In the Pacific Ocean, trying to remember fish names when you are floating amidst extraordinarily colourful clouds of them could be as daunting as trying to remember the names (and surnames!) of more than a hundred of your friends at a party.
Badi is not precisely the kind of host who would remember the names of hundreds of his party guests, but he certainly can name, count and estimate the size of 150 fish species in a single dive. His eyes are always on the lookout for the tiniest of creatures, like this goby he found sitting comfortably in a coral.
But he never discards the possibility of being surprised by enormous giants like this whale shark that came out of nowhere on one of his dives back home.
When I asked Badi how he started putting together the pages of this comprehensive fish encyclopedia he carries in his brain, he confessed it all started with a huge passion to learn about fish and a few visits to fish markets and pet shops. Later, when he started diving, the trick was to match his mental image of the fish he saw underwater, immediately after a dive, with those available in useful online tools like Fishbase (http://www.fishbase.org/) or in printed photographic books.
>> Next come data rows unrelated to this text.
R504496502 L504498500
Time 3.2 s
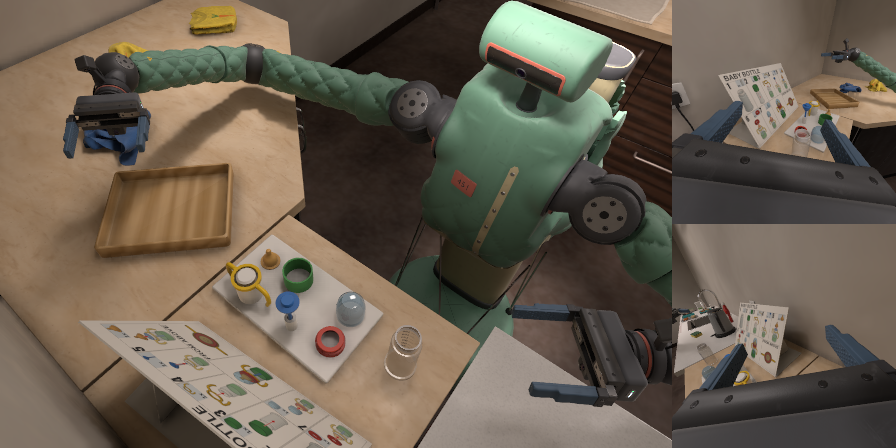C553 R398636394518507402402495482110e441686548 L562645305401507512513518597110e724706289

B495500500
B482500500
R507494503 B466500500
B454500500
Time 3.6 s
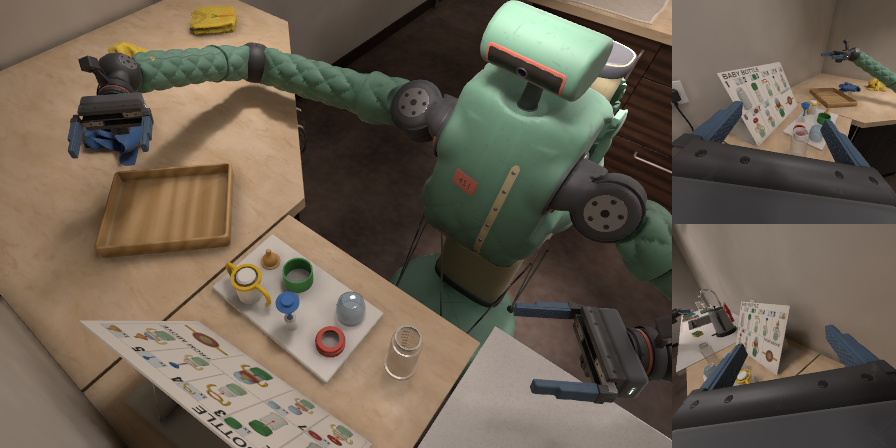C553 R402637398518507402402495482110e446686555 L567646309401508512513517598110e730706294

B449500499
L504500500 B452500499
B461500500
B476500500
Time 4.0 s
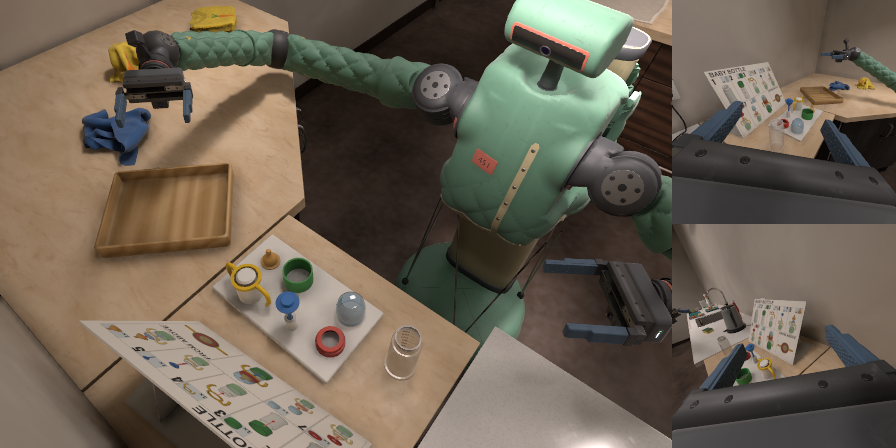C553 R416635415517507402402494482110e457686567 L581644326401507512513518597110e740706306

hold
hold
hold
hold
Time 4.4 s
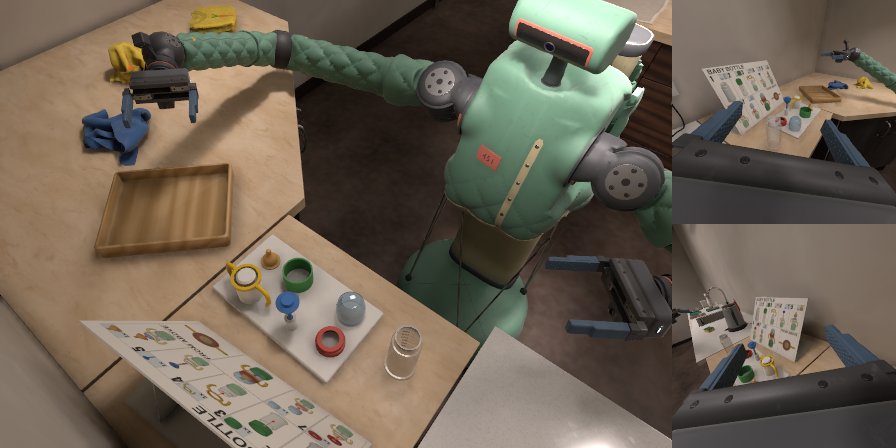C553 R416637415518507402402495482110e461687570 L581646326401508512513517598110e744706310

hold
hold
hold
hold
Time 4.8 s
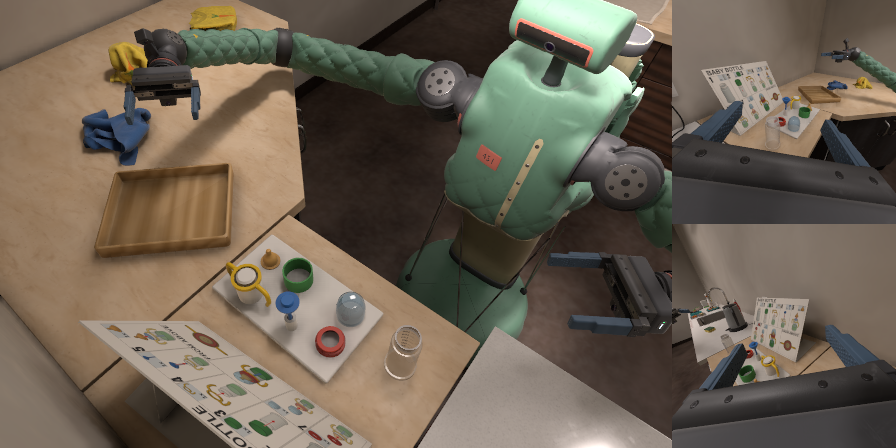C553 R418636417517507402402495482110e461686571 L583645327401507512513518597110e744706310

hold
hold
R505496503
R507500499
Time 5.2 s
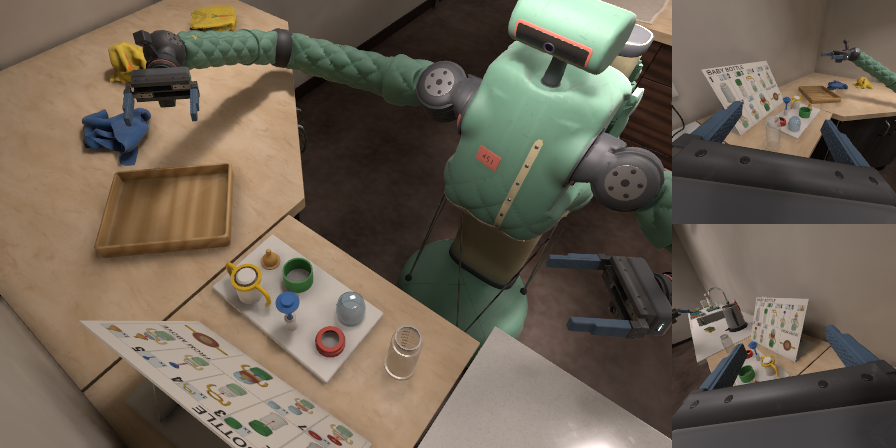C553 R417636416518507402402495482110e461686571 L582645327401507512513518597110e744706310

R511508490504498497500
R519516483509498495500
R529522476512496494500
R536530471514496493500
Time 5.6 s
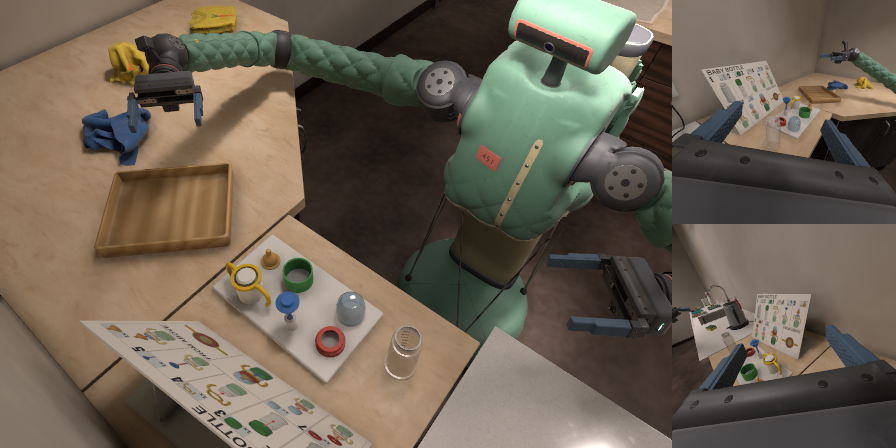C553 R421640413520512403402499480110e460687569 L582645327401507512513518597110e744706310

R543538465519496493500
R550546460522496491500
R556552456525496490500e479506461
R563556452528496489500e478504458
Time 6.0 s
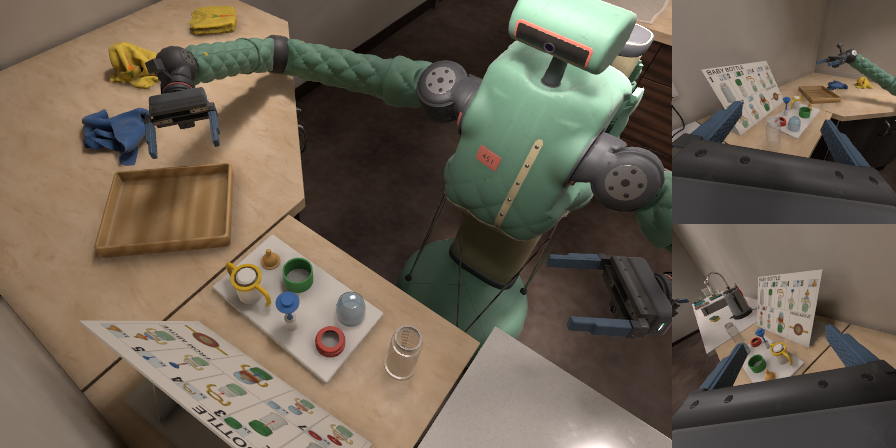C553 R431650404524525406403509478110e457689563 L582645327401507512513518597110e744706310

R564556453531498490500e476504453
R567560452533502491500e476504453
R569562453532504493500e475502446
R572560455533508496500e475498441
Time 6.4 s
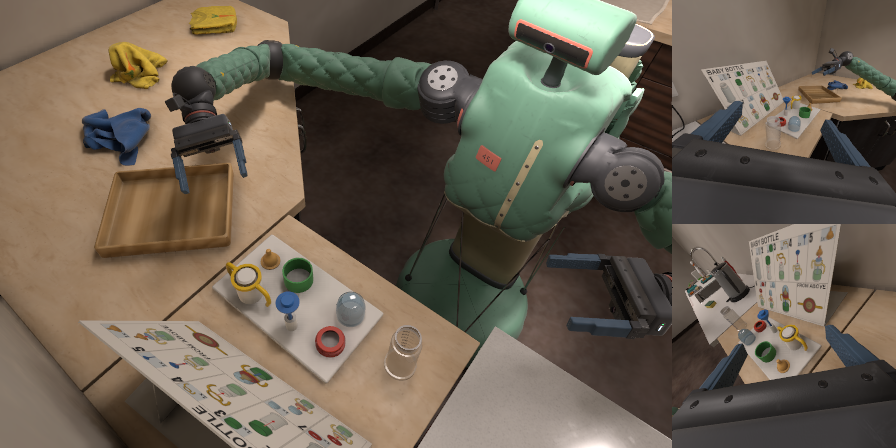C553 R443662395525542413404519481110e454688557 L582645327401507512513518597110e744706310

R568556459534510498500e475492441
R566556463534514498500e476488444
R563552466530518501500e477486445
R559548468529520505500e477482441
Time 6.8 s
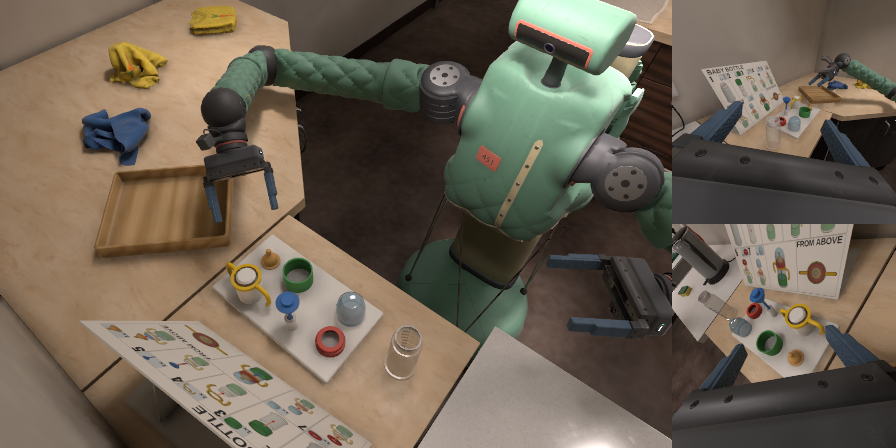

Most of the time Badi finds that identifying fish gets easier as he becomes familiar with a particular region. However, he finds himself in trouble when fish play mimicry tricks. Such is the case of the mimic surgeonfish that imitates the lemon peel angelfish. One must look very close to distinguish these two species, which look identical and only behave slightly differently than each other.
Badi has been on board for two GRE missions so far, Galápagos and Society Islands, here in French Polynesia. Already, he feels his mental fish encyclopedia has grown immensely, by sharing fish sightings, and by being ready to listen to what other experts on board saw underwater. He is looking forward to future missions on the Golden Shadow, where he will continue to conduct reef fish surveys. He is hoping to see his data used in combination with other research components to generate useful information that supports efforts and initiatives to protect the world’s coral reefs.
More than anything, Badi wishes to share his knowledge with school children back home, and help them experience the multicoloured world of reef fishes, as they may become the next generation of coral reef scientists … and human fish encyclopedias!